Now this looks like the future. Cars built purely for use by the Police. Well at least that’s the plan. Although I can see some complaining that Carbon motors is not a local firm and they need to buy locally to protect their workforce. Although currently I suppose it won’t be long before our government owned firms produce what they are told to.

The only thing I wonder about is why it has taken so long. Especially when some forces in the UK have been using high performance cars for decades. Although I suppose these ones can hardly be used for undercover work.

New risks to be considered in the current climate

Earlier this week I was at a risk seminar where we were looking at the risks caused by the recession on IT projects.

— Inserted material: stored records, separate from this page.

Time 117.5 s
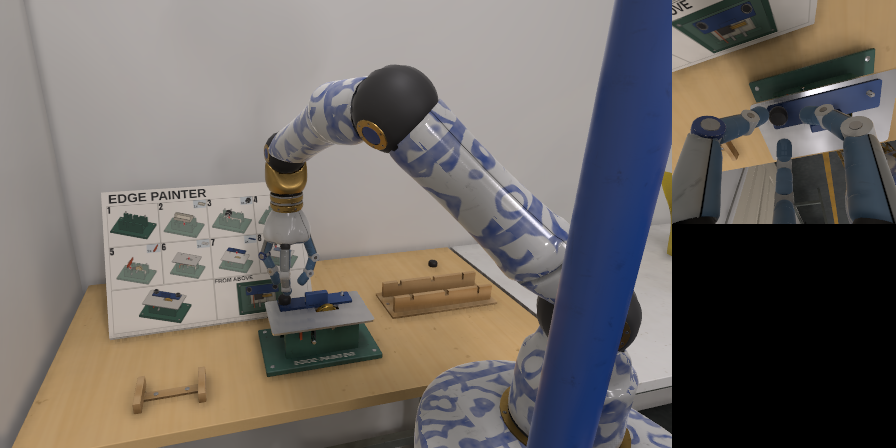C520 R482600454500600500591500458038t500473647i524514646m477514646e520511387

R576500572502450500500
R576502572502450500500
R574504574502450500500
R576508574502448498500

Basically, it boiled down to companies going bankrupt and our IT services being disrupted by the loss of service and/or support.   Nothing unusual there and a few solutions were suggested.   The main issue is that government doesn’t tend to have the same resilience built in as private businesses due to the way their IT work is subcontracted out but the rest of the risks are similar.

One risk raised that was interesting was that private businesses were concerned about their data being compromised.    There was major debate about how to allocate contingency.    What’s new you may think, hackers have been out there for years so why the big debate?   Well yes they have.   So what exactly is the concern?

The concern was over our democratically elected governments accessing the data.

Technology leap for our surveillance state

Wait till your local council or plod gets hold of these.    Little remote cameras that can watch what trash you put in your bins and recycling as well as following you wherever you go, including your home, if you are on the latest KGB watchlist.